FIG. 6 is a configuration diagram of a discharge lamp lighting device according to a third embodiment of the present invention.

FIG. 7 is a waveform diagram of the output current of the lighting circuit of the same embodiment.

FIG. 8 is a diagram showing the relationship between the average temperature in the discharge space and the average sound velocity in the discharge space.

FIG. 9 is a configuration diagram of a vehicle headlamp according to a fourth embodiment of the present invention.

FIG. 10 is a configuration diagram of a lighting circuit of the same embodiment.

11 (a) and (b) are views showing the difference in shape of the discharge arc of the same embodiment.

FIG. 12 is a diagram showing a light distribution direction at the time of forming a traveling beam in the embodiment.

FIG. 13 is a diagram showing a light distribution direction when forming a low beam in the same embodiment.

FIG. 14 is a diagram showing a light distribution direction when forming a traveling beam in the embodiment.

FIG. 15 is a diagram showing a light distribution direction when forming a low beam in the same embodiment.

16 (a) and 16 (b) are diagrams showing light distribution patterns of a low beam and a traveling beam.

FIG. 17 is a configuration diagram of a conventional discharge lamp lighting device.

FIG. 18 is a configuration diagram of a conventional vehicle headlamp.
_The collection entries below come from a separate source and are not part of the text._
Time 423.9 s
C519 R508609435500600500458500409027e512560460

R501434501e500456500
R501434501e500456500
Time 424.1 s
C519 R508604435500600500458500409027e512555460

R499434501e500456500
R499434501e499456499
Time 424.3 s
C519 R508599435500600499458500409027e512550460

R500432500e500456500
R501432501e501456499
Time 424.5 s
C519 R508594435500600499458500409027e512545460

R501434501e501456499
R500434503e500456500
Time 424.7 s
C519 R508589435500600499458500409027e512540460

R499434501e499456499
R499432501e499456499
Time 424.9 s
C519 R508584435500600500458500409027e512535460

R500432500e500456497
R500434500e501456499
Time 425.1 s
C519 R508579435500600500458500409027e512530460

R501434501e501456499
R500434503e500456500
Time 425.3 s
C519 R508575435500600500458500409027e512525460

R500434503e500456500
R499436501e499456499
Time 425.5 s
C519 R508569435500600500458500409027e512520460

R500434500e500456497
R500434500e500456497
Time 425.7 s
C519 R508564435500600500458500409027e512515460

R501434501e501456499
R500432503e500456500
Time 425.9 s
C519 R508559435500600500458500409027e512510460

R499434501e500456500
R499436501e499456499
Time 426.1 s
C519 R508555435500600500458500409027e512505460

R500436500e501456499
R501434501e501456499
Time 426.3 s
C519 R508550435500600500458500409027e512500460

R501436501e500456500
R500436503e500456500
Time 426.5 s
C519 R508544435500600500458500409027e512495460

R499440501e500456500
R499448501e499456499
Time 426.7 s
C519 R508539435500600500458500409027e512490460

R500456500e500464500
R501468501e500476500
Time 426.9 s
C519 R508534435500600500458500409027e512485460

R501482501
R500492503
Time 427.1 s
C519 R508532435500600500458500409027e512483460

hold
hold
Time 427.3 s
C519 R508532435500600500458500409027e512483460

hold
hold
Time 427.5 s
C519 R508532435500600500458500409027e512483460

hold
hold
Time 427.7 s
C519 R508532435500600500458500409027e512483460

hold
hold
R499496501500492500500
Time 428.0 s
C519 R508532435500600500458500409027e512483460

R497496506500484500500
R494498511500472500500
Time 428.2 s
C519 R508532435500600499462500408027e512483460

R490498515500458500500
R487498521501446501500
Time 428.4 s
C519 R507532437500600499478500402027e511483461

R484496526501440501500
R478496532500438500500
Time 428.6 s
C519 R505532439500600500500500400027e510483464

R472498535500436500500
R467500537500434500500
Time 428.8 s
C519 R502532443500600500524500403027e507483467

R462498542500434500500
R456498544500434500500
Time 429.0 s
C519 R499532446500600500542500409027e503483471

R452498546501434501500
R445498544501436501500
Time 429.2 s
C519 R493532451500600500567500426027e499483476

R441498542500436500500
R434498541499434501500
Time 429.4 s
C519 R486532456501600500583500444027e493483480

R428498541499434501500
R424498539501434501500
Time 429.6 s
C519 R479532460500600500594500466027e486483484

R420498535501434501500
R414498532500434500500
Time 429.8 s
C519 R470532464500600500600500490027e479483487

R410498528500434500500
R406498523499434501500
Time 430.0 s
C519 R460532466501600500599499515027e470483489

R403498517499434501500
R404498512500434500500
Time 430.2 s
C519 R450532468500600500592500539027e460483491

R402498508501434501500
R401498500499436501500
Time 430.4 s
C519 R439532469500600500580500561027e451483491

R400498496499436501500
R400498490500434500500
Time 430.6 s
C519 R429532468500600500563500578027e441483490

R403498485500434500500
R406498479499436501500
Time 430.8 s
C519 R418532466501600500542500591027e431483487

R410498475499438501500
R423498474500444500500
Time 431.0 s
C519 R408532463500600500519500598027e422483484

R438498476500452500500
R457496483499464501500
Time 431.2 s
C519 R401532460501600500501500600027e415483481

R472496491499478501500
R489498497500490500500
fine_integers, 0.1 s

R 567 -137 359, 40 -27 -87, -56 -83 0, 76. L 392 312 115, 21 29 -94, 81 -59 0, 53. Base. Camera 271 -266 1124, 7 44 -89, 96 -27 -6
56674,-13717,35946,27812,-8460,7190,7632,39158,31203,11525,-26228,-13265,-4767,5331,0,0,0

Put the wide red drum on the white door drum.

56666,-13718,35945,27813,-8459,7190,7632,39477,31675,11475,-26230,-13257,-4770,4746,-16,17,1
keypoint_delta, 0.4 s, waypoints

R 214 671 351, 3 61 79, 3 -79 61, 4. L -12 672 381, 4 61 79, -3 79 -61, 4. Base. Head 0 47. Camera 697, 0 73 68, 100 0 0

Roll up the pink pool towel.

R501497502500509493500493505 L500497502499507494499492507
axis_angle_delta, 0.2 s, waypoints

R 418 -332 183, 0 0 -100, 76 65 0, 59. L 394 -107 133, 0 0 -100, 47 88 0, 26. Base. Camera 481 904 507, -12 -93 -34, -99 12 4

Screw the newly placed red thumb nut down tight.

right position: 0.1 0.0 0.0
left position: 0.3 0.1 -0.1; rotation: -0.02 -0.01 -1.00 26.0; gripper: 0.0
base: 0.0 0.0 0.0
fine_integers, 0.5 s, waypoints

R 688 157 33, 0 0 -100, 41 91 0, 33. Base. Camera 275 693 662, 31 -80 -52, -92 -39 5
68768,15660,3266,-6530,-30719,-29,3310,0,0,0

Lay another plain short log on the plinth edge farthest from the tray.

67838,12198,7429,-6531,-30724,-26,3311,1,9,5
FIG. 19 is a diagram showing the shape of the lamp used in the experiment.

[Explanation of symbols]

 11, 31, 41, 72 Discharge lamp 12, 37, 42, 71 Lighting circuit 15, 43, 77 DC power supply 19, 44, 81 Inverter circuit 20, 62, 82 Drive circuit 22, 32, 45, 84 High voltage pulse generation circuit 43 Step-down chopper circuit 73 Parabolic reflector 74 Outer lens 131 Quartz glass 132, 133 Electrode

 ─────────────────────────────────────────────────── ─── Continuation of the front page (72) Inventor Shigeru Horii 1006 Kadoma, Kadoma City, Osaka Prefecture Matsushita Electric Industrial Co., Ltd.

Claims (5)

[Claims] 1. A lighting circuit, a discharge lamp connected to an output end of the lighting circuit, and light control means for irradiating light emitted from the discharge lamp in a predetermined direction, wherein the lighting circuit has an output frequency. And a characteristic that at least one of the output current waveforms can be changed, the discharge lamp is turned on by the lighting circuit, and the shape of the discharge arc of the discharge lamp is changed. 2. The lighting circuit varies at least one of an output frequency and an output waveform of voltage, current, or power to selectively form discharge arcs having different shapes to form at least two light distribution patterns. The discharge lamp lighting device according to claim 1, which is capable of being. 3. A lighting circuit varies at least one of an output frequency and an output waveform of voltage, current, or power to form two light distribution patterns, and the first light distribution pattern is changed to a passing beam. 3. The discharge lamp lighting device according to claim 2, wherein the second light distribution pattern is used as a traveling beam to provide a vehicle headlamp. 4. The discharge lamp lighting device according to claim 3, wherein the shape of the discharge arc of the discharge lamp is substantially linear when the beam is used frequently. 5. An output waveform of an instantaneous voltage, an instantaneous current or an instantaneous power of a lighting circuit when a beam is used frequently is a waveform which changes with time, V is a sound velocity in a discharge space medium of a discharge lamp, L Is the length of the discharge space that intersects the discharge arc of the discharge lamp, the output frequency f is (nV) /
The discharge lamp lighting device according to claim 4, wherein the discharge lamp lighting device is represented by (2L) (n is a natural number).